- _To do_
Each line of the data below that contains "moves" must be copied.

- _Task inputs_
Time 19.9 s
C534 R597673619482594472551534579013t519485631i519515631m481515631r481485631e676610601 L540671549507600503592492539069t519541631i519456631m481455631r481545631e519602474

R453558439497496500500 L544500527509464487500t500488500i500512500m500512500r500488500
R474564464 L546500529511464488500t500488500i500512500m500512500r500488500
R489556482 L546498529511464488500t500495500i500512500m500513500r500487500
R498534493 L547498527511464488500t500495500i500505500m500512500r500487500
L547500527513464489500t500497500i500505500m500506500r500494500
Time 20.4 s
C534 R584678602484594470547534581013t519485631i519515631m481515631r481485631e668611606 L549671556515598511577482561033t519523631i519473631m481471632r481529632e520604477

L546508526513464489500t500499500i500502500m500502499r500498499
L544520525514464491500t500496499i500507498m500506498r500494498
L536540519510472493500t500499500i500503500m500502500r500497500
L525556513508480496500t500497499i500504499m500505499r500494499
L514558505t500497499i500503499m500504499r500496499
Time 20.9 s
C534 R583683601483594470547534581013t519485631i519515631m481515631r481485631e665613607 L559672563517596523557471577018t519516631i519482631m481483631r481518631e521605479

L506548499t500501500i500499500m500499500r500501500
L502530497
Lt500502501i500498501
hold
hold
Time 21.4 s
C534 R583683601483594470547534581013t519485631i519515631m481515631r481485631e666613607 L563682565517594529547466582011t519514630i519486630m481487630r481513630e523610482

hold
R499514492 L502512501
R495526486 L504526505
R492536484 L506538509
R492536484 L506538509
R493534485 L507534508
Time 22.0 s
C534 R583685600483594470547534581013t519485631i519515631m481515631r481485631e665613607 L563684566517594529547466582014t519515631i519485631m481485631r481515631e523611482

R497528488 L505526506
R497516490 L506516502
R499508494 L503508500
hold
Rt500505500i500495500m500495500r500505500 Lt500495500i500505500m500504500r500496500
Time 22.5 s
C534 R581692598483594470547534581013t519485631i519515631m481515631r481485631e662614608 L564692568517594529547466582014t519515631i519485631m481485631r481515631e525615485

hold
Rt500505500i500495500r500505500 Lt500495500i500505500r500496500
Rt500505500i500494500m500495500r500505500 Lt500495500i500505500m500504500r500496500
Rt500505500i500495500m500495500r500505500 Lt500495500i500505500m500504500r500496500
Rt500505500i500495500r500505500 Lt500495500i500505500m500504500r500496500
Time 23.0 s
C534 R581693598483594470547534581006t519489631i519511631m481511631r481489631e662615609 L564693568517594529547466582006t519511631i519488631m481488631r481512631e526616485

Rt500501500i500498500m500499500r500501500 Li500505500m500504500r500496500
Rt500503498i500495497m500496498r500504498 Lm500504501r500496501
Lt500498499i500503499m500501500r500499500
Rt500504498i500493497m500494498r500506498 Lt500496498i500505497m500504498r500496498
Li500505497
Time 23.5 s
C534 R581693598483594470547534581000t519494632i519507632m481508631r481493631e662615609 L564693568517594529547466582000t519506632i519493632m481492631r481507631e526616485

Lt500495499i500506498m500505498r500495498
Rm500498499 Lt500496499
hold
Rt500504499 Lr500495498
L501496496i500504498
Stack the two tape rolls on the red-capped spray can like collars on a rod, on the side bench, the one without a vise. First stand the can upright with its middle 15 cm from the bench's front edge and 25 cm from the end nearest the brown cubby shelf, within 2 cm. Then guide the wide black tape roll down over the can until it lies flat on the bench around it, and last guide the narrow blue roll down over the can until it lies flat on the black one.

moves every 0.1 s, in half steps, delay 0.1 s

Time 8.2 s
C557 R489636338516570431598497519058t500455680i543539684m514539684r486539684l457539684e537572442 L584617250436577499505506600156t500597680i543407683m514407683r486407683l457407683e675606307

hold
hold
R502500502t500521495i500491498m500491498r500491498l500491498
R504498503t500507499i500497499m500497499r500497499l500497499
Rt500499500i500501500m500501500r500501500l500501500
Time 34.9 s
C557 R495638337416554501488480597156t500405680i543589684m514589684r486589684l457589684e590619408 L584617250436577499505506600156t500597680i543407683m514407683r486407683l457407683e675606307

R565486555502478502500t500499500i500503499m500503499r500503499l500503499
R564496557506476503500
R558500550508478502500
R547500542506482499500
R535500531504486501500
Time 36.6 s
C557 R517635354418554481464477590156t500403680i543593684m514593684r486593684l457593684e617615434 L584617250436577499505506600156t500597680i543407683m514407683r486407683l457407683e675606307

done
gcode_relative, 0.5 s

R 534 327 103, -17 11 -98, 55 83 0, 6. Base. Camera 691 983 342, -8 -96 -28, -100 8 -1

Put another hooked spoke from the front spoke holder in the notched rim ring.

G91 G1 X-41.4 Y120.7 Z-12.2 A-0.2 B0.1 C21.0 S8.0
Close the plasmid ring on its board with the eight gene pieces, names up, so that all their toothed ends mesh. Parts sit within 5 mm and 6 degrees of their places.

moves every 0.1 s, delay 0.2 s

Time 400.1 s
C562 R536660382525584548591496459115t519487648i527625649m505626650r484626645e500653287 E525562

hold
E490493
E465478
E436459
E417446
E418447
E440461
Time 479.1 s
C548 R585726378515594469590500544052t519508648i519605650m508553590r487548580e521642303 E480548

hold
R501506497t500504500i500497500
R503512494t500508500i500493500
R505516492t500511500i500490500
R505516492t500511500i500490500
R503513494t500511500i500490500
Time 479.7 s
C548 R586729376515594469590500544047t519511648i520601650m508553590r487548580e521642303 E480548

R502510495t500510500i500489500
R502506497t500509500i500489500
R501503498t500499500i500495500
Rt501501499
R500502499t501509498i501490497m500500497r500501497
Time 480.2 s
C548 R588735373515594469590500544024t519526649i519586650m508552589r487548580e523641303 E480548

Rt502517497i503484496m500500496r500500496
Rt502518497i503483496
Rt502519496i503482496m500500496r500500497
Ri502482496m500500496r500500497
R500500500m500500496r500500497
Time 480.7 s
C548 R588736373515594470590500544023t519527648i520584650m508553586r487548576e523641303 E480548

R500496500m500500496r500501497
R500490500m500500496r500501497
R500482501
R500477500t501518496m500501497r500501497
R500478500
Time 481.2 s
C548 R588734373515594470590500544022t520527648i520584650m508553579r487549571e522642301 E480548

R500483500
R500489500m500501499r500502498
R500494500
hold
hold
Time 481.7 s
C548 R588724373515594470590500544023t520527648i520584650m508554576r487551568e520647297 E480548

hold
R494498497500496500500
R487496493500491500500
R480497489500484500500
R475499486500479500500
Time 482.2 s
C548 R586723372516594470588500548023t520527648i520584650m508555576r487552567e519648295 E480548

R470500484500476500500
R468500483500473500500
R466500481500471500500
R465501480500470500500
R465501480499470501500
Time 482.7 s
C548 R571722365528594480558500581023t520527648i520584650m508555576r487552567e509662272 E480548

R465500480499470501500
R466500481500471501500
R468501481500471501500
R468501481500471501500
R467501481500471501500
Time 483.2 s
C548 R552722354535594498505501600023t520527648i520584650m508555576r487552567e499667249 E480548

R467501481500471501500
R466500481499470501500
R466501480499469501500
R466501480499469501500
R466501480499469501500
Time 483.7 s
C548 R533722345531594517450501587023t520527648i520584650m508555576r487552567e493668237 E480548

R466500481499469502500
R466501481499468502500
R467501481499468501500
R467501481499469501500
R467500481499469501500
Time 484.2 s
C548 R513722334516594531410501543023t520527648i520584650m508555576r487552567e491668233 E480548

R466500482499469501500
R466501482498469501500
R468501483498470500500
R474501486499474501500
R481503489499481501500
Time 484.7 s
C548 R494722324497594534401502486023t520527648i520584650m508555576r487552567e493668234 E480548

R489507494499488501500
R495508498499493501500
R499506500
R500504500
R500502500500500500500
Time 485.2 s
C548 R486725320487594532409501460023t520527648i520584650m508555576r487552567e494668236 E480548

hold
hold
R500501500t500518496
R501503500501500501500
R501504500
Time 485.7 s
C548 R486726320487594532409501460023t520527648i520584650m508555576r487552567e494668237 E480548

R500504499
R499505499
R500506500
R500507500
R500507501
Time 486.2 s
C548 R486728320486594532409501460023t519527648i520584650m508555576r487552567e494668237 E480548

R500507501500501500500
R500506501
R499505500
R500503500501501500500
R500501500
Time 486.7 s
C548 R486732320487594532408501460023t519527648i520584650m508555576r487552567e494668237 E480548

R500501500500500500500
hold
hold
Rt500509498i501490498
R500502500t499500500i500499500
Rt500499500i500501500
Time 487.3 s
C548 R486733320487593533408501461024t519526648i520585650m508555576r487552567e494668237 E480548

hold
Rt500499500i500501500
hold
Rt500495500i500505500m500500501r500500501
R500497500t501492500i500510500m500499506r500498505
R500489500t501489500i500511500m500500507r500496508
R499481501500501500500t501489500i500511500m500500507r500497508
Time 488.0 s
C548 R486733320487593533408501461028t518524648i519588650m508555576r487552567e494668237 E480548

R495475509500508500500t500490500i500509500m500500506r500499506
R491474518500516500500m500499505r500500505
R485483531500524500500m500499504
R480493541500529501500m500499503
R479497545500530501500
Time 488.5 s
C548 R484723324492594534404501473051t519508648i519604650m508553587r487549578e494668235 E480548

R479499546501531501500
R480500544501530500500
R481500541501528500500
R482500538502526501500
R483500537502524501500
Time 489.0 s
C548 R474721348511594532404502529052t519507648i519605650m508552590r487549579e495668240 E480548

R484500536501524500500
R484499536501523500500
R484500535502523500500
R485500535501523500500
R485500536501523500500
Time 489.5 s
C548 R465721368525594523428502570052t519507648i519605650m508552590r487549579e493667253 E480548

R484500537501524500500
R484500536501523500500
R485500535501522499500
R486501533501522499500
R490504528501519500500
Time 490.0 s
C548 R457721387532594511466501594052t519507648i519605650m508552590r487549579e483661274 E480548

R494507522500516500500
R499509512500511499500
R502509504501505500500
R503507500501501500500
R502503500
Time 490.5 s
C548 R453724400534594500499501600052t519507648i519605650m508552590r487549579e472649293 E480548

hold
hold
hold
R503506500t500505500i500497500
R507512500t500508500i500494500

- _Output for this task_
moves every 0.1 s, in half steps, delay 0.1 s
moves every 0.1 s, delay 0.2 s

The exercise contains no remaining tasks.